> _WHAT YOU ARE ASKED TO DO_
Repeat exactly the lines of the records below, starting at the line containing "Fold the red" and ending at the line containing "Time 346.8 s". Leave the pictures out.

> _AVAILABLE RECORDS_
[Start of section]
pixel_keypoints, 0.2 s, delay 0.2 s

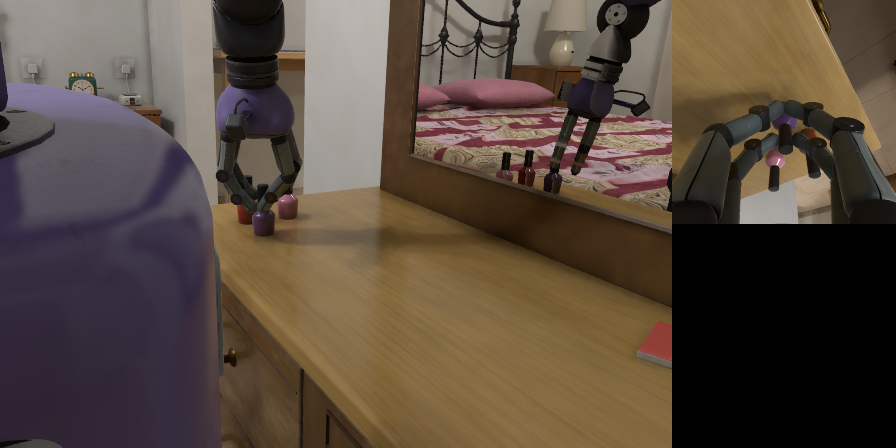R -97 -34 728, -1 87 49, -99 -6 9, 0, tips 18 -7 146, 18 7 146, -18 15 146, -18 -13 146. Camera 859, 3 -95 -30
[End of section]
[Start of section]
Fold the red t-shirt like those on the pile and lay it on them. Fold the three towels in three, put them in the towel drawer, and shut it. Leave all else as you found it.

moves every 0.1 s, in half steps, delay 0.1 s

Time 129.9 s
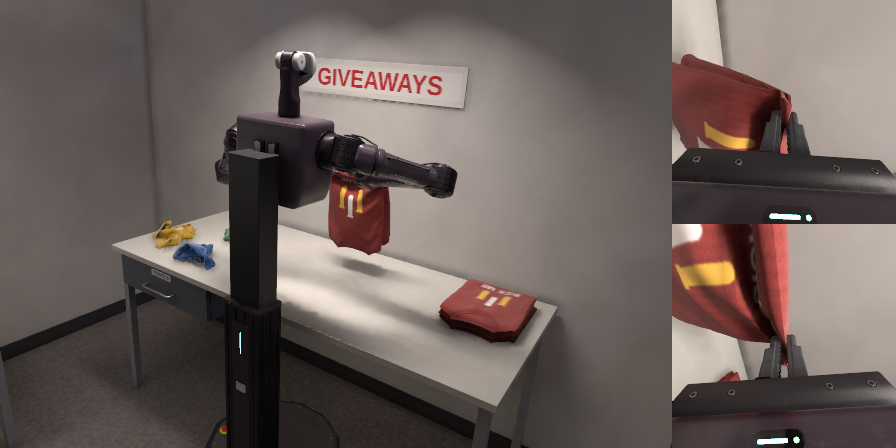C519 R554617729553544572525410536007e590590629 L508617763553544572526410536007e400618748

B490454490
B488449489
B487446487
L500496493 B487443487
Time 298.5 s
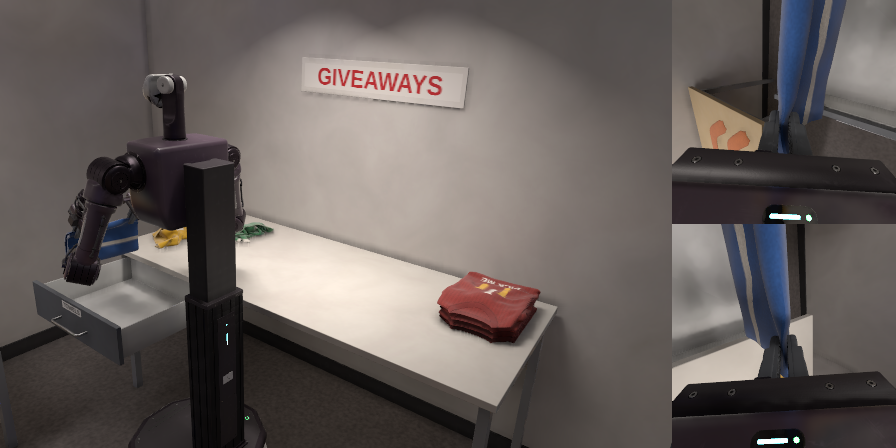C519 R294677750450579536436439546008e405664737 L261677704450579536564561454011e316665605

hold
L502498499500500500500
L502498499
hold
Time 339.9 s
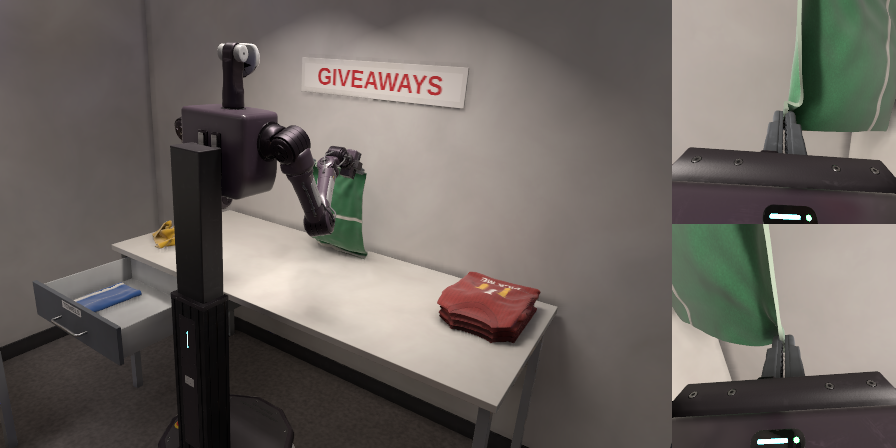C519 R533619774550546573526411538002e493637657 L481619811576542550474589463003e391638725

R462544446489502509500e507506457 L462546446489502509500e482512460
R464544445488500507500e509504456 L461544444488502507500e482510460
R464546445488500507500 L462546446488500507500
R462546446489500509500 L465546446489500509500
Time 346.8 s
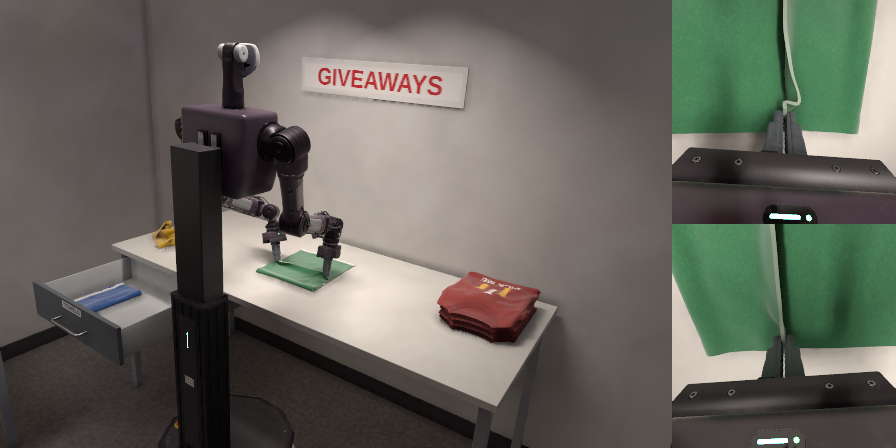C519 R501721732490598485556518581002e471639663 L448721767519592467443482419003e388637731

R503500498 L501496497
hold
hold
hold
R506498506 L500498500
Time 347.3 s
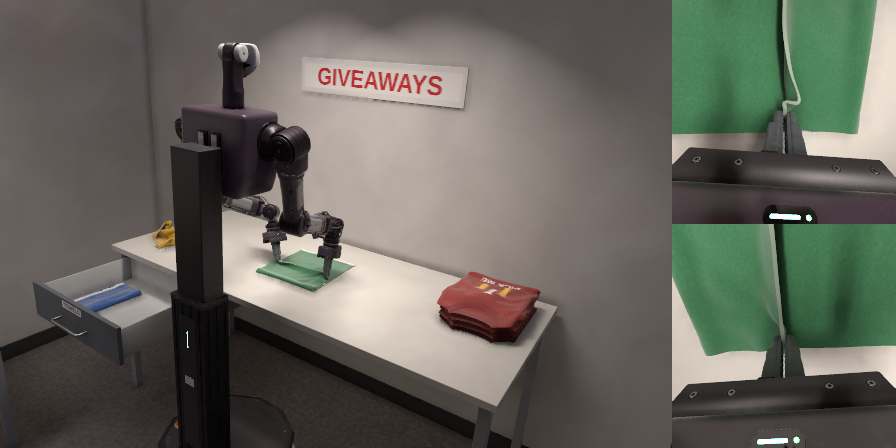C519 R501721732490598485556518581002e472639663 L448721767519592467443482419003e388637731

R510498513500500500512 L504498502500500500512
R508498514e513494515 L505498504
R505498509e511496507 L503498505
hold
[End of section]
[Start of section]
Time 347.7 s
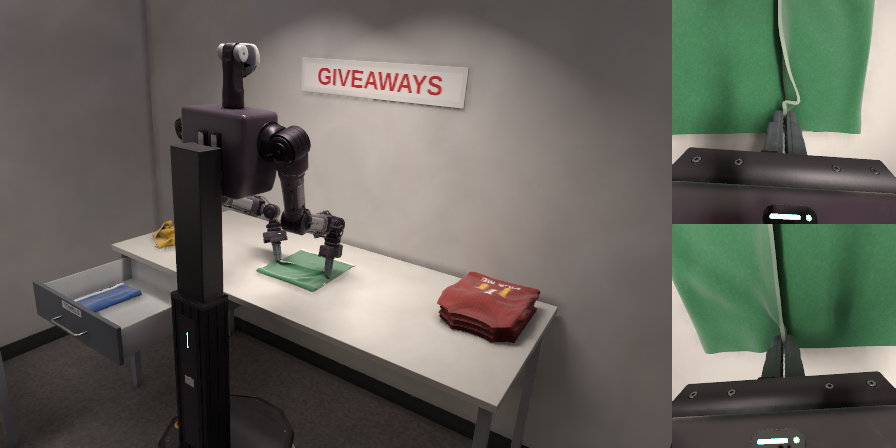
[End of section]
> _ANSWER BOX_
Fold the red t-shirt like those on the pile and lay it on them. Fold the three towels in three, put them in the towel drawer, and shut it. Leave all else as you found it.

moves every 0.1 s, in half steps, delay 0.1 s

Time 129.9 s
C519 R554617729553544572525410536007e590590629 L508617763553544572526410536007e400618748

B490454490
B488449489
B487446487
L500496493 B487443487
Time 298.5 s
C519 R294677750450579536436439546008e405664737 L261677704450579536564561454011e316665605

hold
L502498499500500500500
L502498499
hold
Time 339.9 s
C519 R533619774550546573526411538002e493637657 L481619811576542550474589463003e391638725

R462544446489502509500e507506457 L462546446489502509500e482512460
R464544445488500507500e509504456 L461544444488502507500e482510460
R464546445488500507500 L462546446488500507500
R462546446489500509500 L465546446489500509500
Time 346.8 s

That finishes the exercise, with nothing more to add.